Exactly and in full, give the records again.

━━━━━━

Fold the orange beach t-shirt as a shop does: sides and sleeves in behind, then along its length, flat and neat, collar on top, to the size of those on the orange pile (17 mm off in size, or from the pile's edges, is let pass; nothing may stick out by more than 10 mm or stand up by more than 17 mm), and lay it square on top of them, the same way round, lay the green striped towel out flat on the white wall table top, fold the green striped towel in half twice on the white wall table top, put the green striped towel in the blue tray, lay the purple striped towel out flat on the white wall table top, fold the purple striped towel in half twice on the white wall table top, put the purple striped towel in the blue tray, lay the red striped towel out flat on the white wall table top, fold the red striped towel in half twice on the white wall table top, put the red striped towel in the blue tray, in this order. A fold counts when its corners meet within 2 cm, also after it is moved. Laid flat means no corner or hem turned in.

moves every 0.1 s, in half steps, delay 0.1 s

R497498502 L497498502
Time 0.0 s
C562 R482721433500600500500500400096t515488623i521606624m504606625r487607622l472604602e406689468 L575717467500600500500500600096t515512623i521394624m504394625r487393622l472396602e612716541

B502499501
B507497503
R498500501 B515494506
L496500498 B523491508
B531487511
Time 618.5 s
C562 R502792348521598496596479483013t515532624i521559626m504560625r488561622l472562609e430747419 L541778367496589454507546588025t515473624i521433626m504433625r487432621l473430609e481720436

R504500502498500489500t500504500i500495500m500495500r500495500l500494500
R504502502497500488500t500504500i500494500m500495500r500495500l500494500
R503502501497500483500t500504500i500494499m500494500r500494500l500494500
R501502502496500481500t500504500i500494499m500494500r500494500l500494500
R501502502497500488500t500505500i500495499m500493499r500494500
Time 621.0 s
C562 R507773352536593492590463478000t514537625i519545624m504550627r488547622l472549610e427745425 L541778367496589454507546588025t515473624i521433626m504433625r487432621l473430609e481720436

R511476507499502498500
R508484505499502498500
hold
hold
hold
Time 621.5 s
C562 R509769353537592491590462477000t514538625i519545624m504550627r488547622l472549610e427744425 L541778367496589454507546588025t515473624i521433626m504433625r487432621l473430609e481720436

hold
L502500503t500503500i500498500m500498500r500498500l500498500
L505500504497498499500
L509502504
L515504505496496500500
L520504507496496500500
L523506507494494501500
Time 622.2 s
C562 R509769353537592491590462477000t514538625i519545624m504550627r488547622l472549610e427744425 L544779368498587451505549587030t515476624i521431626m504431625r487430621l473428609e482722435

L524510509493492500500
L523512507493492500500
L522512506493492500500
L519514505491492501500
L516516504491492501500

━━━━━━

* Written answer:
Fold the orange beach t-shirt as a shop does: sides and sleeves in behind, then along its length, flat and neat, collar on top, to the size of those on the orange pile (17 mm off in size, or from the pile's edges, is let pass; nothing may stick out by more than 10 mm or stand up by more than 17 mm), and lay it square on top of them, the same way round, lay the green striped towel out flat on the white wall table top, fold the green striped towel in half twice on the white wall table top, put the green striped towel in the blue tray, lay the purple striped towel out flat on the white wall table top, fold the purple striped towel in half twice on the white wall table top, put the purple striped towel in the blue tray, lay the red striped towel out flat on the white wall table top, fold the red striped towel in half twice on the white wall table top, put the red striped towel in the blue tray, in this order. A fold counts when its corners meet within 2 cm, also after it is moved. Laid flat means no corner or hem turned in.

moves every 0.1 s, in half steps, delay 0.1 s

R497498502 L497498502
Time 0.0 s
C562 R482721433500600500500500400096t515488623i521606624m504606625r487607622l472604602e406689468 L575717467500600500500500600096t515512623i521394624m504394625r487393622l472396602e612716541

B502499501
B507497503
R498500501 B515494506
L496500498 B523491508
B531487511
Time 618.5 s
C562 R502792348521598496596479483013t515532624i521559626m504560625r488561622l472562609e430747419 L541778367496589454507546588025t515473624i521433626m504433625r487432621l473430609e481720436

R504500502498500489500t500504500i500495500m500495500r500495500l500494500
R504502502497500488500t500504500i500494500m500495500r500495500l500494500
R503502501497500483500t500504500i500494499m500494500r500494500l500494500
R501502502496500481500t500504500i500494499m500494500r500494500l500494500
R501502502497500488500t500505500i500495499m500493499r500494500
Time 621.0 s
C562 R507773352536593492590463478000t514537625i519545624m504550627r488547622l472549610e427745425 L541778367496589454507546588025t515473624i521433626m504433625r487432621l473430609e481720436

R511476507499502498500
R508484505499502498500
hold
hold
hold
Time 621.5 s
C562 R509769353537592491590462477000t514538625i519545624m504550627r488547622l472549610e427744425 L541778367496589454507546588025t515473624i521433626m504433625r487432621l473430609e481720436

hold
L502500503t500503500i500498500m500498500r500498500l500498500
L505500504497498499500
L509502504
L515504505496496500500
L520504507496496500500
L523506507494494501500
Time 622.2 s
C562 R509769353537592491590462477000t514538625i519545624m504550627r488547622l472549610e427744425 L544779368498587451505549587030t515476624i521431626m504431625r487430621l473428609e482722435

L524510509493492500500
L523512507493492500500
L522512506493492500500
L519514505491492501500
L516516504491492501500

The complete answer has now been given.